Но это было еще не самое страшное. В конце полетов произошел случай, заставивший переволноваться не только нас, но и инструкторов с командиром эскадрильи.
Курсант, получив разрешение на взлет, разогнал машину, оторвался от земли, но почему-то не стал сразу же набирать высоту. Самолет долго шел низко над землей. В конце летного поля мы только сейчас разглядели невысокий забор. Раньше он как-то не бросался в глаза. Пролетая над забором, самолет ударился колесами, и шасси отлетело начисто,- как срезало. Самолет тряхнуло, и он резко пошел вверх. Мы, курсанты, обомлели. Ведь скоро он пойдет на посадку, а шасси-то нет! Что делать?
Естественно, на аэродроме поднялась паника. Загалдели курсанты, побросав недокуренные папиросы. Тревожное предчувствие неминуемой беды овладело всеми.
А виновник паники ушел на самолете почти к самому горизонту, плавно там развернулся и теперь вел машину назад. Я даже представил себе, как счастливый парень сидит в кабине, поет и не знает, не догадывается, в какое попал положение.
Первым взял себя в руки командир эскадрильи. С самого утра он сидел у бочки на скамеечке и покуривал
Опытные инструкторы и без него хорошо знали свое дело. Но в данном случае необходимо было слово старшего товарища, командира.
Прежде всего командир эскадрильи распорядился убрать посадочный знак. Убрали. Кое-кому из курсантов вручили красные флажки: махать, запрещая посадку. Инструктор, ответственный за курсанта, бросился к дежурной машине, маленькому кургузому самолету, стоявшему далеко на краю летного поля. Самолет ожил, застрелял мотором и понесся, подпрыгивая на кочках. В воздухе инструктор пошел со своим подопечным параллельным курсом и принялся отчаянно жестикулировать из кабины, надеясь, что курсант поймет его. Но увы! Потом инструктор рассказывал нам, что парень, обалдев от счастья, принял жестикуляцию своего наставника как горячее одобрение и лишь с улыбкой покивал головой. Инструктор в отчаянии полоснул себя ладонью по горлу: ведь зарезал же! Курсант, на мгновение оторвавшись от приборов, расплылся в счастливой улыбке и показал большой палец.

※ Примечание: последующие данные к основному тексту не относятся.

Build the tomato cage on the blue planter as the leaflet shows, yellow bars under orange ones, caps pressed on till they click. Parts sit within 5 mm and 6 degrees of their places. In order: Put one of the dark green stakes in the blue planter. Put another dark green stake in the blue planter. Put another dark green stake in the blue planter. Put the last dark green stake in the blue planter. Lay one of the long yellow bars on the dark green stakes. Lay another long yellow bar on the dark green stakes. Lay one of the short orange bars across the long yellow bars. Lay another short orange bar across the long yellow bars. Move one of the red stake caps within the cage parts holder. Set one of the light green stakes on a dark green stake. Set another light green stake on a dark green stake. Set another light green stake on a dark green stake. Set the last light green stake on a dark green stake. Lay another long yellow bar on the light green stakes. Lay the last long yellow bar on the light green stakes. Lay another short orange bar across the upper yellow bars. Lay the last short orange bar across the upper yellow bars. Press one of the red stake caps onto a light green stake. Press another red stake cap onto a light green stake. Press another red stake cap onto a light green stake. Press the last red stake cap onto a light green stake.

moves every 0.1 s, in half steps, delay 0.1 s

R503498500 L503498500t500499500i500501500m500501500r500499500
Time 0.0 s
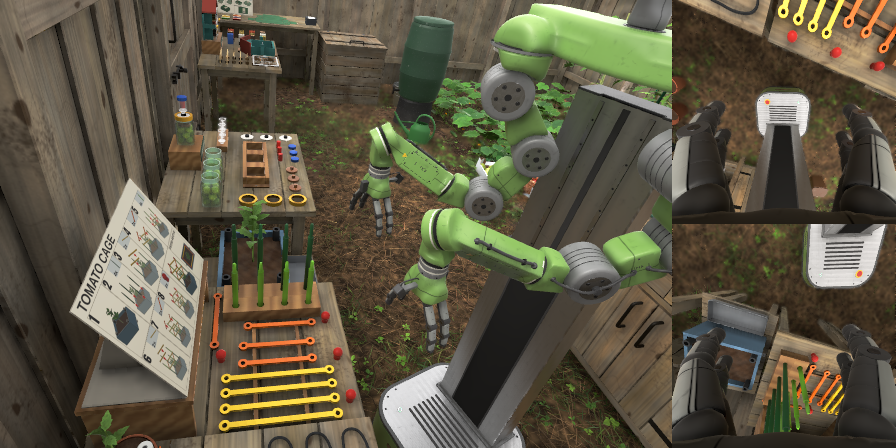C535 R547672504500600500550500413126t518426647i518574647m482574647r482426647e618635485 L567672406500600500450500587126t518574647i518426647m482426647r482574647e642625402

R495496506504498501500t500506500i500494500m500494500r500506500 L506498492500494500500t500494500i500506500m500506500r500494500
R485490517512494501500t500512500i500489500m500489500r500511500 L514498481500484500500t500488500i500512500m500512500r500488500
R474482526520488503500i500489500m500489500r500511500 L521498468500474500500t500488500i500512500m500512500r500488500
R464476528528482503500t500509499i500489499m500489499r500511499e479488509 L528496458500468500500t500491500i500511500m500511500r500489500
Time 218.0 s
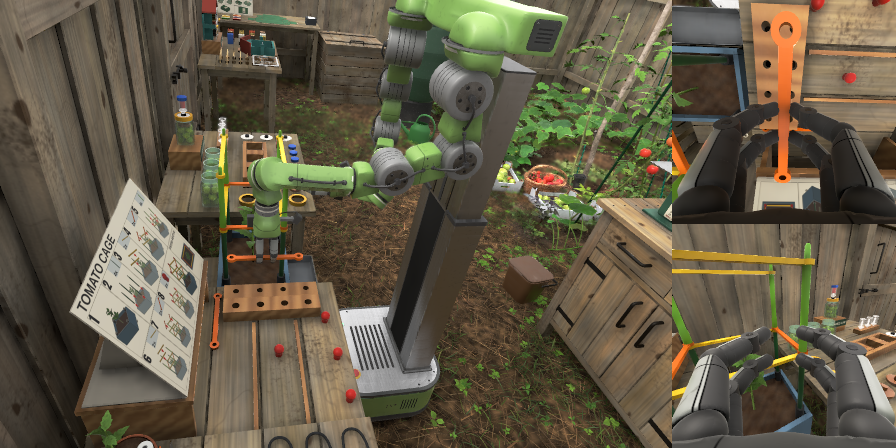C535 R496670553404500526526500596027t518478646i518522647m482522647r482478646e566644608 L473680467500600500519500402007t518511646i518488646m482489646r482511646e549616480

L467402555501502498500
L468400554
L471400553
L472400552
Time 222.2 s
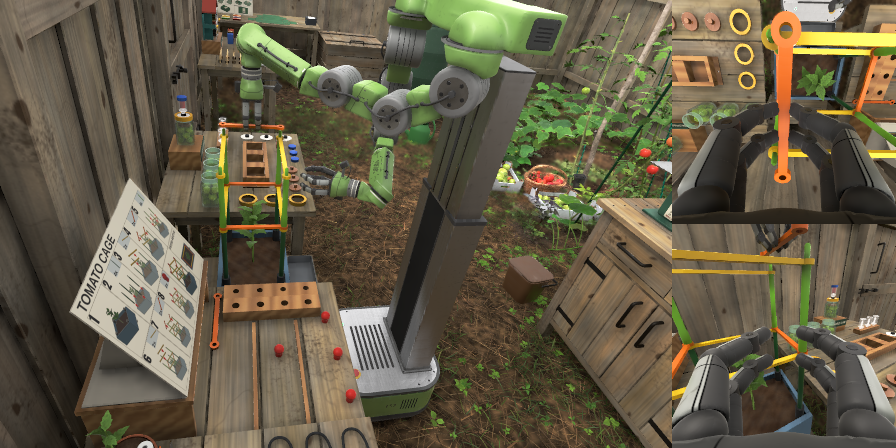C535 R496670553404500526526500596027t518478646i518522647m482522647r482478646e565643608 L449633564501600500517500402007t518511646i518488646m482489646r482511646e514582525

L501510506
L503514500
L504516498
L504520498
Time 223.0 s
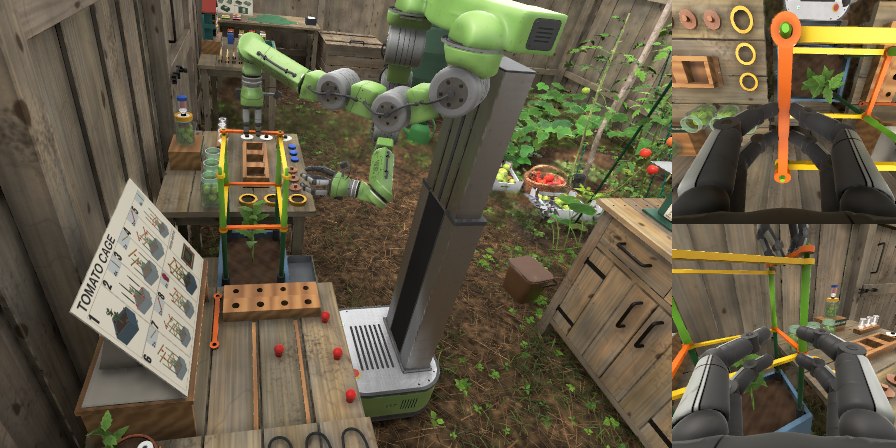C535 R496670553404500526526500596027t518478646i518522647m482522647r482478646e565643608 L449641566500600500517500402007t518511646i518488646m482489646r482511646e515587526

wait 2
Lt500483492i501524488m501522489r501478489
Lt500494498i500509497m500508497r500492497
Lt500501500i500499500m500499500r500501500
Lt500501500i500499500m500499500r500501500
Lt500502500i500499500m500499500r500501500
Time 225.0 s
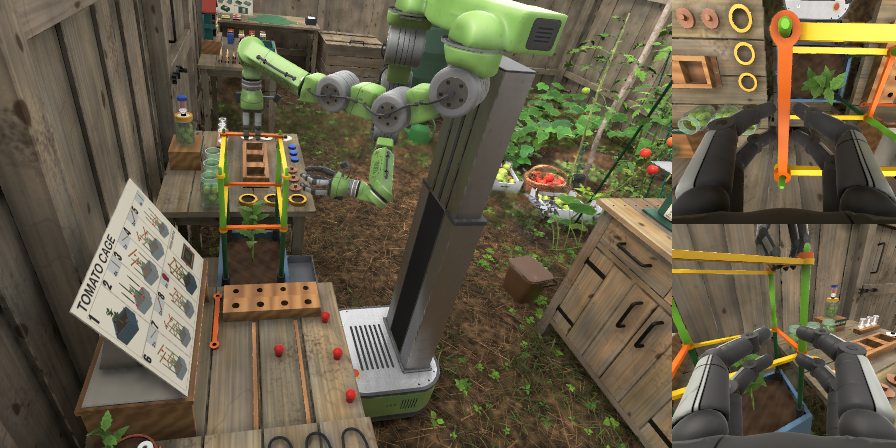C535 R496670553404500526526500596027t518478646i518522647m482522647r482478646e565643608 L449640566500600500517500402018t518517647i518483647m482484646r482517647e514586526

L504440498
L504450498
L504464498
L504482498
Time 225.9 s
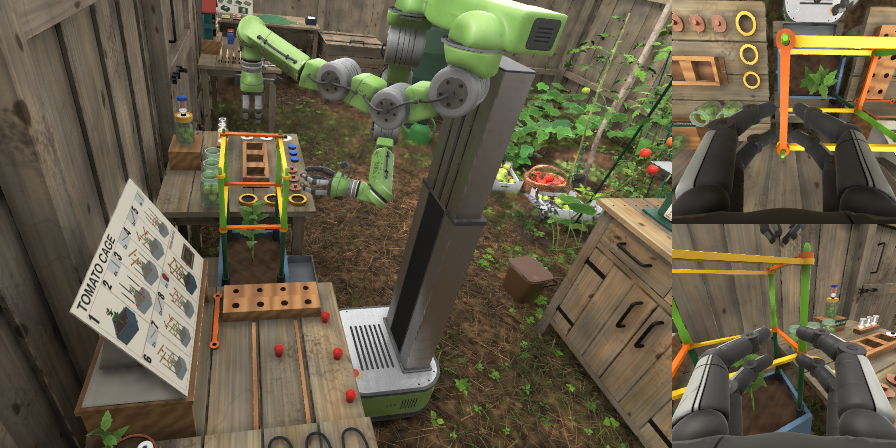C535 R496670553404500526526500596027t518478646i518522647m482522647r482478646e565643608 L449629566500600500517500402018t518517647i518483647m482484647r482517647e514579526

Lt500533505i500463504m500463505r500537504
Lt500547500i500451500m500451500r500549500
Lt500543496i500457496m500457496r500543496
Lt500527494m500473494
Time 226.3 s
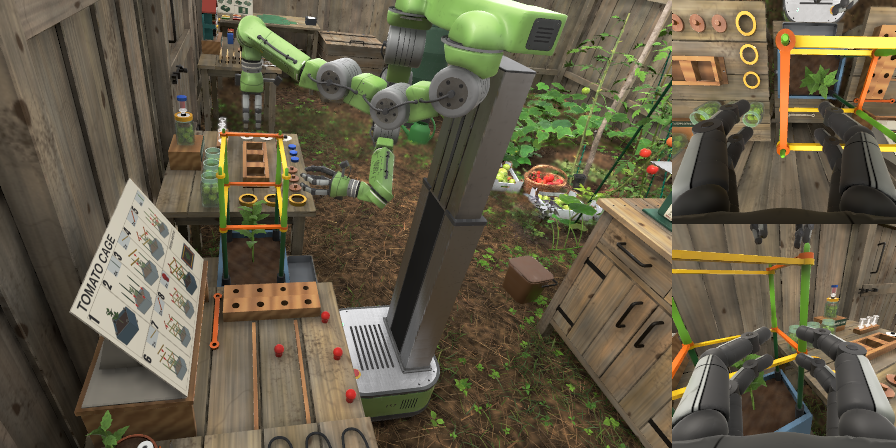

Все же отсутствие посадочного знака и бегавшие по полю курсанты с флажками заставили парня насторожиться. А тем временем на борту командирской машины наспех намалевали: «У тебя нет шасси. Садись на брюхо»,- и сам командир эскадрильи поднялся в воздух.
Не думаю, чтобы человеку, впервые взлетевшему в воздух, улыбалась перспектива садиться без шасси. Однако другого выхода не представлялось, и парень показал себя в этом случае молодцом.

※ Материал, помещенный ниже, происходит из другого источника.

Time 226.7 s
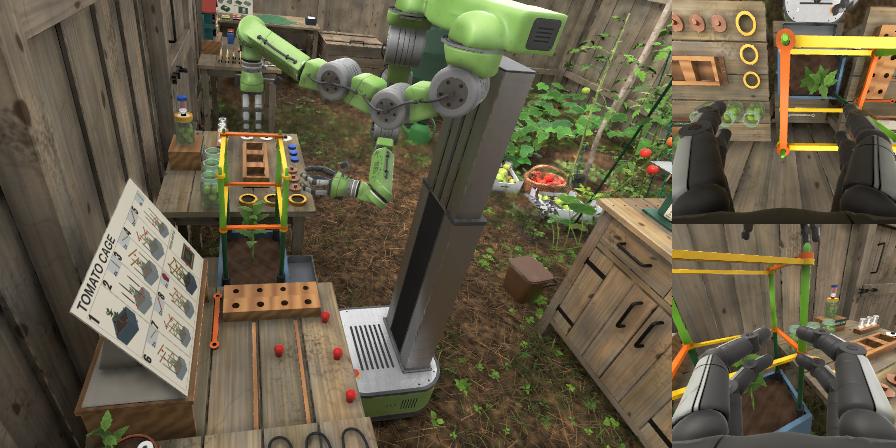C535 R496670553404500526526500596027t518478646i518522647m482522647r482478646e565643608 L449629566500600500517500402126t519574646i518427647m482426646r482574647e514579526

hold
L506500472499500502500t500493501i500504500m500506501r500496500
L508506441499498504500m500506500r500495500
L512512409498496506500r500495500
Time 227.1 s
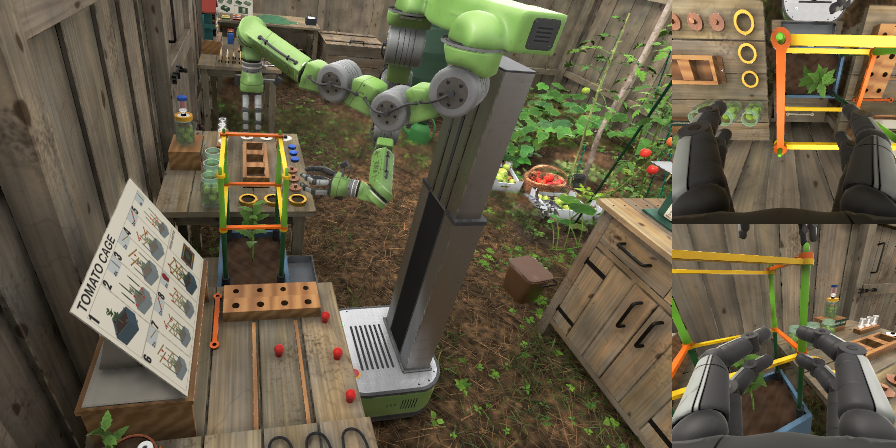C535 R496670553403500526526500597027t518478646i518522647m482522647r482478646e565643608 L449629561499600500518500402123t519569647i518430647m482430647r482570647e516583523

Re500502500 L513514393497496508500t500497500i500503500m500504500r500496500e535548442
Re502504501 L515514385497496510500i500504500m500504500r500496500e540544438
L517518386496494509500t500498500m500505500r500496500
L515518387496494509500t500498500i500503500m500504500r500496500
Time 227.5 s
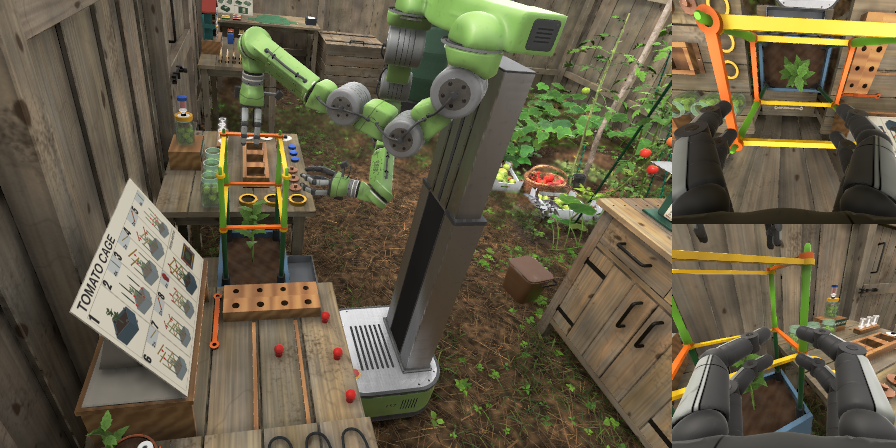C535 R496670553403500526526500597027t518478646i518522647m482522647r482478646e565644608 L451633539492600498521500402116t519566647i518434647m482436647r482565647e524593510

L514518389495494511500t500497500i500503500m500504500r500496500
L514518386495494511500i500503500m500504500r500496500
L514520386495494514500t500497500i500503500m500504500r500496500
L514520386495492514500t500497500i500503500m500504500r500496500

Аэродром теперь напоминал растревоженный улей. Несколько курсантов бегало по полю, неистово размахивая флажками. Самолет с отрубленным шасси летал так низко, что казалось – его можно было задеть флажком. С земли видно было лицо курсанта в толстом теплом шлеме. Кажется, он понял всю трагичность положения. Его самолет напоминал птенца, попавшего в беду и с криком носившегося над родным гнездом. Над ним, заботливо и хлопотливо пронизывали воздух две опекающих машины: командира эскадрильи и инструктора. К сожалению, подхватить его на собственные крылья они не имели никакой возможности.